SARS has identified employees tax as a key focal point in the 2007/2008 tax year. This means that dedicated audit teams have been established and trained to flush out any anomalies within an employers payroll system. It can be assumed that this is being done with a view to cleaning up the tax base from an employees tax perspective, and ensuring that employers are fully compliant with the current legislation before the introduction of new legislation which requires additional administration by the employer.
Employers should accordingly expect more regular and detailed employees tax audits. According to Tanya Kramer, an assistant manager at Deloitte, prevention in the form of regular reviews of payroll practices has proved to be more beneficial than defending the findings of a SARS audit. Regular reviews enable employers to voluntarily disclose under deductions of PAYE to SARS before SARS finds these errors on audit.
Contractors finally recognised
Tax avoidance in the form of individuals contracting either through a labour broker entity or a personal service entity (company/close corporation/trust) or as a sole proprietor rather than being regarded as employees and being subject to employees tax was a very popular practice in the past. The benefit of this practice to the individual was that they were not subjected to PAYE, a monthly withholding tax on payments made to employees, as they were effectively not employees. It also enabled individuals to claim additional deductions that a salaried employee would not have been entitled to.
SARS introduced legislation in 1990 and 2000 to ensure that this avoidance of PAYE and excessive deductions was addressed. The legislation proved to be very onerous and has had unintended tax consequences and hardships for taxpayers who are legitimately independent from their clients but are deemed to be employees by the legislation.
The legislation relating to personal service entities, was recently relaxed, and is effective for all years of assessment ending on or after 1 January 2007. In other words, a taxpayer that has a 28 February year-end may apply the new legislation for the fiscal year 1 March 2006 to 28 February 2007, and a company with a June year-end may apply the new legislation for the fiscal year 1 July 2006 to 30 June 2007.
Sole proprietors, on the other hand appear to have been forgotten by the legislature in the 2006 amendments. The Minister has indicated now that legislation relating to sole proprietors will be relaxed to be in line with the recent amendments made to personal service entities.
Jasoken Pillay, manager at Deloitte, envisages that this could potentially mean that sole proprietors will not be treated as employees solely because they receive regular payments for their services or because their hours are dictated by their clients. This would be consistent with the relief afforded to the personal service entities.
Jasoken goes on to say that, notwithstanding the relief afforded already to personal service entities and anticipated to be afforded to sole proprietors, the legislation is extremely complex and professional advice must be sought for all contracts dealing with the appointment of any contractor.

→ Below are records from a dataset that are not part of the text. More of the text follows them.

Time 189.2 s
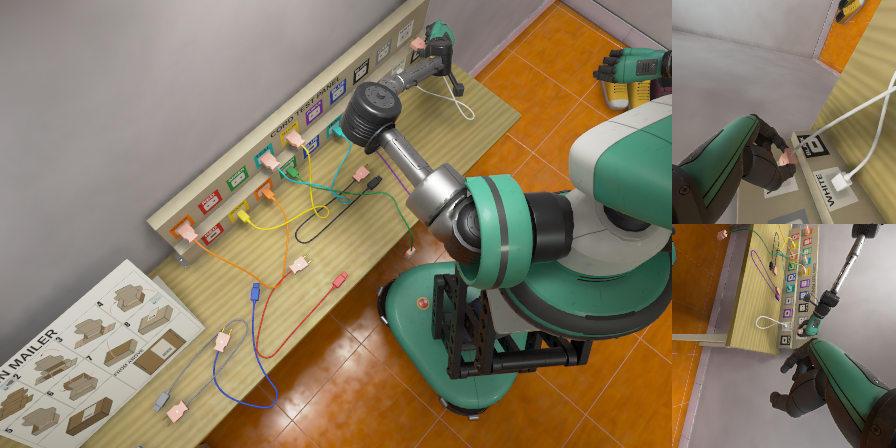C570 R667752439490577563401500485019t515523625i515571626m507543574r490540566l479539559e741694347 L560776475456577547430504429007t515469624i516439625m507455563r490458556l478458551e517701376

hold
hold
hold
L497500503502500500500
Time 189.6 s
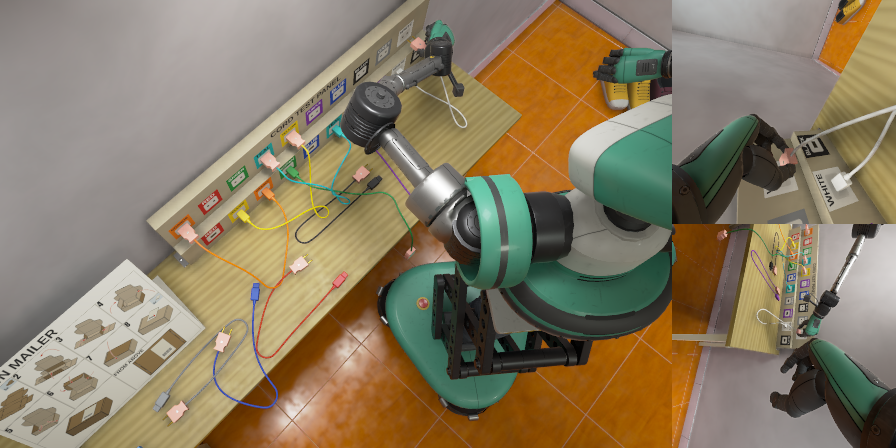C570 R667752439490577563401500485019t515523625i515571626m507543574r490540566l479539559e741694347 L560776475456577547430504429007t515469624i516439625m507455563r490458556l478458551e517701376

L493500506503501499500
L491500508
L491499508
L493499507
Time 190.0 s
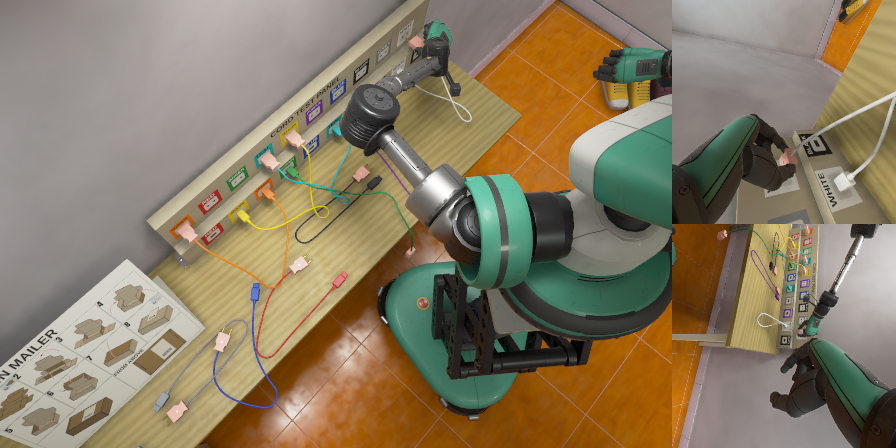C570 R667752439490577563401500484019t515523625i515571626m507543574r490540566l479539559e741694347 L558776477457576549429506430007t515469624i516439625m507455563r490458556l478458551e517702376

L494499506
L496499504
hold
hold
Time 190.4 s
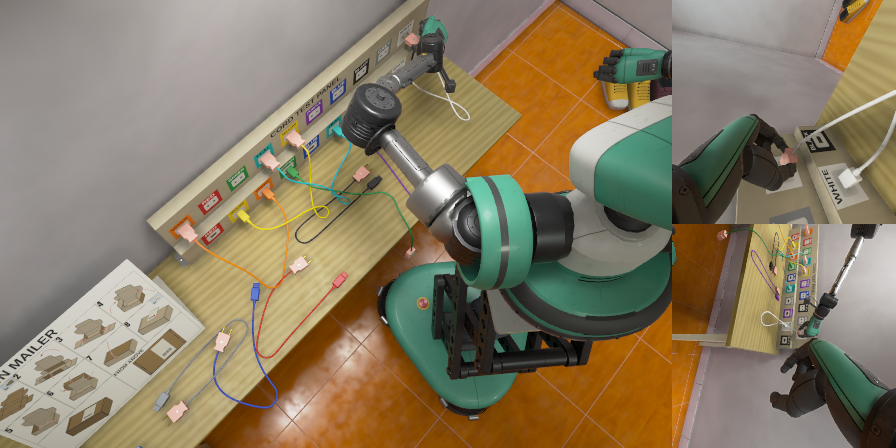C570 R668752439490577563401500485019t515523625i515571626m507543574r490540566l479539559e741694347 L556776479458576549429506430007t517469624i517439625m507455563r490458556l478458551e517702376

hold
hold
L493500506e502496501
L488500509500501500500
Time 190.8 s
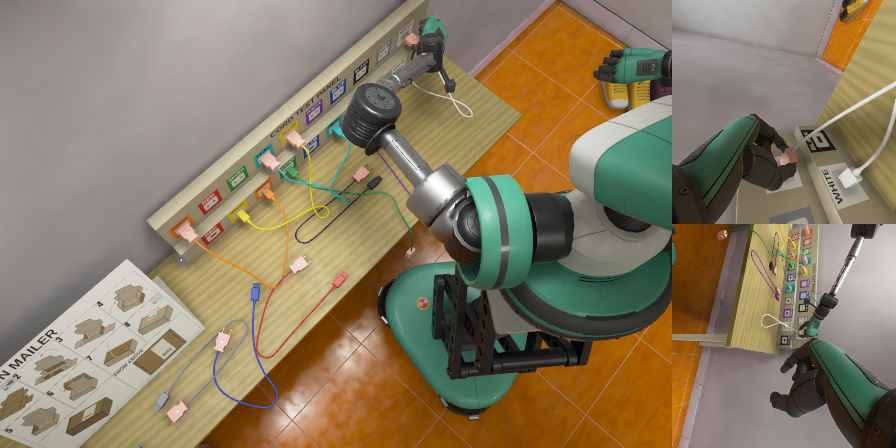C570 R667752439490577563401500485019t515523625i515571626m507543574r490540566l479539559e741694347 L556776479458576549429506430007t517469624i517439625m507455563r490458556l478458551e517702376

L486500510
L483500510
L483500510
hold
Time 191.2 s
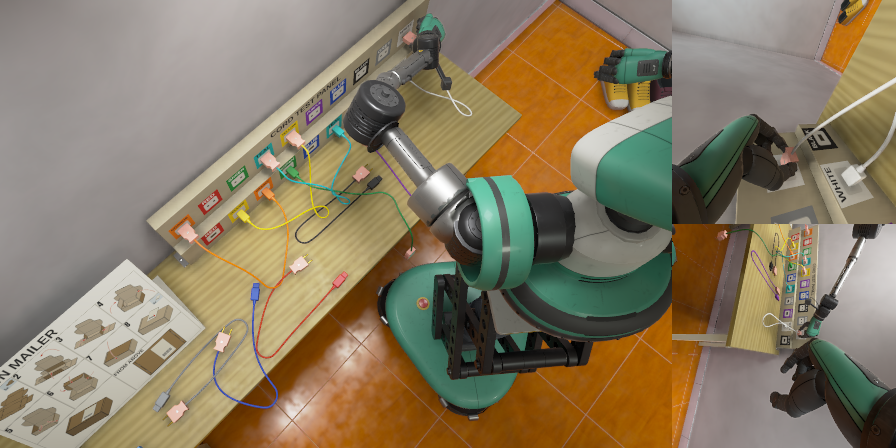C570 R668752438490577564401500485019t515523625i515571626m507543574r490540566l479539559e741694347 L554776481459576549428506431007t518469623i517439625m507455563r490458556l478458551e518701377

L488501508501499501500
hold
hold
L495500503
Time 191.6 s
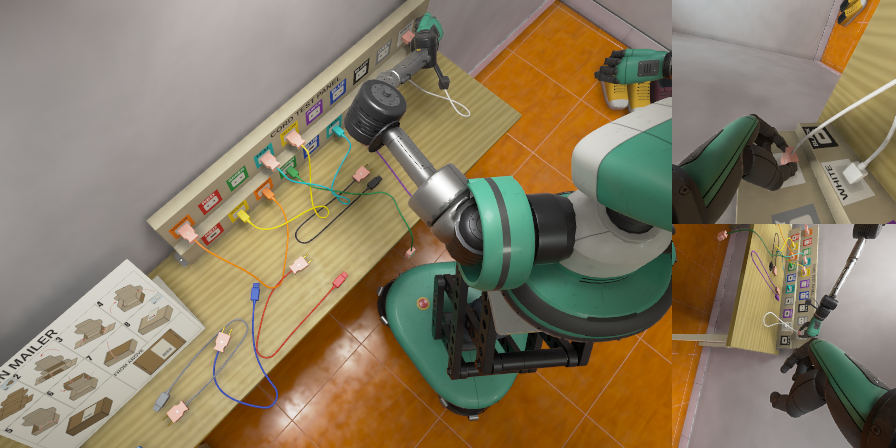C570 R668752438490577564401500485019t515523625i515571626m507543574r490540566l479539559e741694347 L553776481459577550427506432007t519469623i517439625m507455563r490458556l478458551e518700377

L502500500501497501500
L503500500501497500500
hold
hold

Lump sum payments covering death at work
Lump sum death benefits paid outside of the Compensation for Occupational Injuries and Diseases Act have, previously not been exempt from tax as was the case with a payment made within the ambit of the Compensation for Occupational Injuries and Diseases Act. It is now proposed in the 2007 National Budget that all payments in respect of death while at work be tax free up to R300 000. This was brought in as part of the broader social security reforms that the Minister of Finance has announced in the budget speech.